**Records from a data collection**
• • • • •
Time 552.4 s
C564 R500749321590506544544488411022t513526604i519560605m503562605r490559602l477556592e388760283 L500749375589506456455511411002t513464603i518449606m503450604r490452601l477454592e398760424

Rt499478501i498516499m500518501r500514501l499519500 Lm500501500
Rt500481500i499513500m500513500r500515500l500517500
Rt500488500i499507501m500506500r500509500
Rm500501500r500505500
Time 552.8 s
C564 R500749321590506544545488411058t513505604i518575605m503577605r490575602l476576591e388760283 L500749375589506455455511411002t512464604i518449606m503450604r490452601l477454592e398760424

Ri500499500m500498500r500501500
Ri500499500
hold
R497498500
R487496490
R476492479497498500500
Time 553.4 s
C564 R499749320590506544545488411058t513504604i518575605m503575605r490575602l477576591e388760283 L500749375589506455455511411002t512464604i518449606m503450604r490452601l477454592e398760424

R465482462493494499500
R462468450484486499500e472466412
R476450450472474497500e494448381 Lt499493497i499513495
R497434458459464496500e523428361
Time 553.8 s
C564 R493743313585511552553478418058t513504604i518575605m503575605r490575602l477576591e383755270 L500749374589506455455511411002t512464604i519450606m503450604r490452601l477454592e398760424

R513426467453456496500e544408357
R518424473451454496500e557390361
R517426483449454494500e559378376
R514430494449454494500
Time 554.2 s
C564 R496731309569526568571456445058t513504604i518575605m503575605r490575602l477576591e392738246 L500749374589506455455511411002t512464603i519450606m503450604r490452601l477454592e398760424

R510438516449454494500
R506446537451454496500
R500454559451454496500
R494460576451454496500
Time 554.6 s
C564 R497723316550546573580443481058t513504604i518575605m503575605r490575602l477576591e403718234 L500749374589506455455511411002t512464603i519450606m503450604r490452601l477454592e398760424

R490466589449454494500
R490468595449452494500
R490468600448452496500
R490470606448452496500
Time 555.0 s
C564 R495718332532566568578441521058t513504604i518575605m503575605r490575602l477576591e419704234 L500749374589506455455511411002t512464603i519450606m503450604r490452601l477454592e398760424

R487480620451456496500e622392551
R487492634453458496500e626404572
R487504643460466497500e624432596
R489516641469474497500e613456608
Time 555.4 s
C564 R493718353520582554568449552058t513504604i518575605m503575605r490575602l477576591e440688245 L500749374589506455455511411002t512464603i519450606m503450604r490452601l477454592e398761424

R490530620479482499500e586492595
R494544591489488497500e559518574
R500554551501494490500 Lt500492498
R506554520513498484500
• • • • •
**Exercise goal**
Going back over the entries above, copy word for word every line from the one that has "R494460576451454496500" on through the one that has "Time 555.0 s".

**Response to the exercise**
R494460576451454496500
Time 554.6 s
C564 R497723316550546573580443481058t513504604i518575605m503575605r490575602l477576591e403718234 L500749374589506455455511411002t512464603i519450606m503450604r490452601l477454592e398760424

R490466589449454494500
R490468595449452494500
R490468600448452496500
R490470606448452496500
Time 555.0 s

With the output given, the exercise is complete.